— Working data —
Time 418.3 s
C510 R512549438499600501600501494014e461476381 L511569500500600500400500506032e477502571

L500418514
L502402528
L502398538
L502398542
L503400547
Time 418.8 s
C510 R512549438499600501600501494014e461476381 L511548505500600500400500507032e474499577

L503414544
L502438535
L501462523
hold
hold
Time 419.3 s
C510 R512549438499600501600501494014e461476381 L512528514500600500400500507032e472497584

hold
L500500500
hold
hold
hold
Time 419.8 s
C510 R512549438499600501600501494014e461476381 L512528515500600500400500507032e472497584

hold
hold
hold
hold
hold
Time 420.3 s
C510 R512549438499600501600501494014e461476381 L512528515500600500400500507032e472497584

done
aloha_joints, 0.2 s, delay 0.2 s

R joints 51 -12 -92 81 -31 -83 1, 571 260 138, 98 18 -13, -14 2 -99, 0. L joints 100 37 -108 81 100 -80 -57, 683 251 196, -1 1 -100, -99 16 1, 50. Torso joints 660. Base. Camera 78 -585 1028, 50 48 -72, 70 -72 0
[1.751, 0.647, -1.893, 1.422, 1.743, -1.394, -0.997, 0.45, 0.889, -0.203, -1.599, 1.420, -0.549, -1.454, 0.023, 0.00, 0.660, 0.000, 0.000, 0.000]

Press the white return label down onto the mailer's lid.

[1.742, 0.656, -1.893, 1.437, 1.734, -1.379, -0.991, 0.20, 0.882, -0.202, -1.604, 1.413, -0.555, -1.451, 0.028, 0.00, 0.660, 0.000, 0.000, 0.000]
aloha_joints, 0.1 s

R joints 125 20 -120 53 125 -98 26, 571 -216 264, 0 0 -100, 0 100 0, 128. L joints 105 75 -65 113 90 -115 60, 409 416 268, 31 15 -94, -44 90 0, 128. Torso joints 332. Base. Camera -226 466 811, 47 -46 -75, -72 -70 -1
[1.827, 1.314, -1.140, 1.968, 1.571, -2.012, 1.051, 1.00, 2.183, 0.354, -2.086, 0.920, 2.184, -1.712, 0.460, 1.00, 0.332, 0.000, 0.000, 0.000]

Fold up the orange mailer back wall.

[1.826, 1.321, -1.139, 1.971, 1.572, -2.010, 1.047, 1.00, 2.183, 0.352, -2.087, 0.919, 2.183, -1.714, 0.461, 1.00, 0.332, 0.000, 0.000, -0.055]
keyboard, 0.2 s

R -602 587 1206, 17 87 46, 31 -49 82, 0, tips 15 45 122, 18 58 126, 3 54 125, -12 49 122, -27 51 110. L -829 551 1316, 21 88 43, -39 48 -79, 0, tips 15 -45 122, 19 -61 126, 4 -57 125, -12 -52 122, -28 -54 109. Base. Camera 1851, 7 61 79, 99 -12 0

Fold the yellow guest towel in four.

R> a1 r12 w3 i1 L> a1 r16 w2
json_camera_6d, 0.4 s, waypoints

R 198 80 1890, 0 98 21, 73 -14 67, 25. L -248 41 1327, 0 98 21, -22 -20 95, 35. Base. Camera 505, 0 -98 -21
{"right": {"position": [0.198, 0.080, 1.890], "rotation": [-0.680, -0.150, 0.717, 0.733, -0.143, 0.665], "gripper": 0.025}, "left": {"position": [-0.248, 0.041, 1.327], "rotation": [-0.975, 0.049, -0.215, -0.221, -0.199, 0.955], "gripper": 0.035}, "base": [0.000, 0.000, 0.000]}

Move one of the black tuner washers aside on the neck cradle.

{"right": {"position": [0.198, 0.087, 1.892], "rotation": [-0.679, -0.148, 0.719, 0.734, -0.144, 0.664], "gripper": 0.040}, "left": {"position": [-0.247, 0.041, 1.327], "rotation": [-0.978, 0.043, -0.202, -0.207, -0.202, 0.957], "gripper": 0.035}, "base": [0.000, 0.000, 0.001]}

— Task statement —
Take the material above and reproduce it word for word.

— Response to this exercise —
Time 418.3 s
C510 R512549438499600501600501494014e461476381 L511569500500600500400500506032e477502571

L500418514
L502402528
L502398538
L502398542
L503400547
Time 418.8 s
C510 R512549438499600501600501494014e461476381 L511548505500600500400500507032e474499577

L503414544
L502438535
L501462523
hold
hold
Time 419.3 s
C510 R512549438499600501600501494014e461476381 L512528514500600500400500507032e472497584

hold
L500500500
hold
hold
hold
Time 419.8 s
C510 R512549438499600501600501494014e461476381 L512528515500600500400500507032e472497584

hold
hold
hold
hold
hold
Time 420.3 s
C510 R512549438499600501600501494014e461476381 L512528515500600500400500507032e472497584

done
aloha_joints, 0.2 s, delay 0.2 s

R joints 51 -12 -92 81 -31 -83 1, 571 260 138, 98 18 -13, -14 2 -99, 0. L joints 100 37 -108 81 100 -80 -57, 683 251 196, -1 1 -100, -99 16 1, 50. Torso joints 660. Base. Camera 78 -585 1028, 50 48 -72, 70 -72 0
[1.751, 0.647, -1.893, 1.422, 1.743, -1.394, -0.997, 0.45, 0.889, -0.203, -1.599, 1.420, -0.549, -1.454, 0.023, 0.00, 0.660, 0.000, 0.000, 0.000]

Press the white return label down onto the mailer's lid.

[1.742, 0.656, -1.893, 1.437, 1.734, -1.379, -0.991, 0.20, 0.882, -0.202, -1.604, 1.413, -0.555, -1.451, 0.028, 0.00, 0.660, 0.000, 0.000, 0.000]
aloha_joints, 0.1 s

R joints 125 20 -120 53 125 -98 26, 571 -216 264, 0 0 -100, 0 100 0, 128. L joints 105 75 -65 113 90 -115 60, 409 416 268, 31 15 -94, -44 90 0, 128. Torso joints 332. Base. Camera -226 466 811, 47 -46 -75, -72 -70 -1
[1.827, 1.314, -1.140, 1.968, 1.571, -2.012, 1.051, 1.00, 2.183, 0.354, -2.086, 0.920, 2.184, -1.712, 0.460, 1.00, 0.332, 0.000, 0.000, 0.000]

Fold up the orange mailer back wall.

[1.826, 1.321, -1.139, 1.971, 1.572, -2.010, 1.047, 1.00, 2.183, 0.352, -2.087, 0.919, 2.183, -1.714, 0.461, 1.00, 0.332, 0.000, 0.000, -0.055]
keyboard, 0.2 s

R -602 587 1206, 17 87 46, 31 -49 82, 0, tips 15 45 122, 18 58 126, 3 54 125, -12 49 122, -27 51 110. L -829 551 1316, 21 88 43, -39 48 -79, 0, tips 15 -45 122, 19 -61 126, 4 -57 125, -12 -52 122, -28 -54 109. Base. Camera 1851, 7 61 79, 99 -12 0

Fold the yellow guest towel in four.

R> a1 r12 w3 i1 L> a1 r16 w2
json_camera_6d, 0.4 s, waypoints

R 198 80 1890, 0 98 21, 73 -14 67, 25. L -248 41 1327, 0 98 21, -22 -20 95, 35. Base. Camera 505, 0 -98 -21
{"right": {"position": [0.198, 0.080, 1.890], "rotation": [-0.680, -0.150, 0.717, 0.733, -0.143, 0.665], "gripper": 0.025}, "left": {"position": [-0.248, 0.041, 1.327], "rotation": [-0.975, 0.049, -0.215, -0.221, -0.199, 0.955], "gripper": 0.035}, "base": [0.000, 0.000, 0.000]}

Move one of the black tuner washers aside on the neck cradle.

{"right": {"position": [0.198, 0.087, 1.892], "rotation": [-0.679, -0.148, 0.719, 0.734, -0.144, 0.664], "gripper": 0.040}, "left": {"position": [-0.247, 0.041, 1.327], "rotation": [-0.978, 0.043, -0.202, -0.207, -0.202, 0.957], "gripper": 0.035}, "base": [0.000, 0.000, 0.001]}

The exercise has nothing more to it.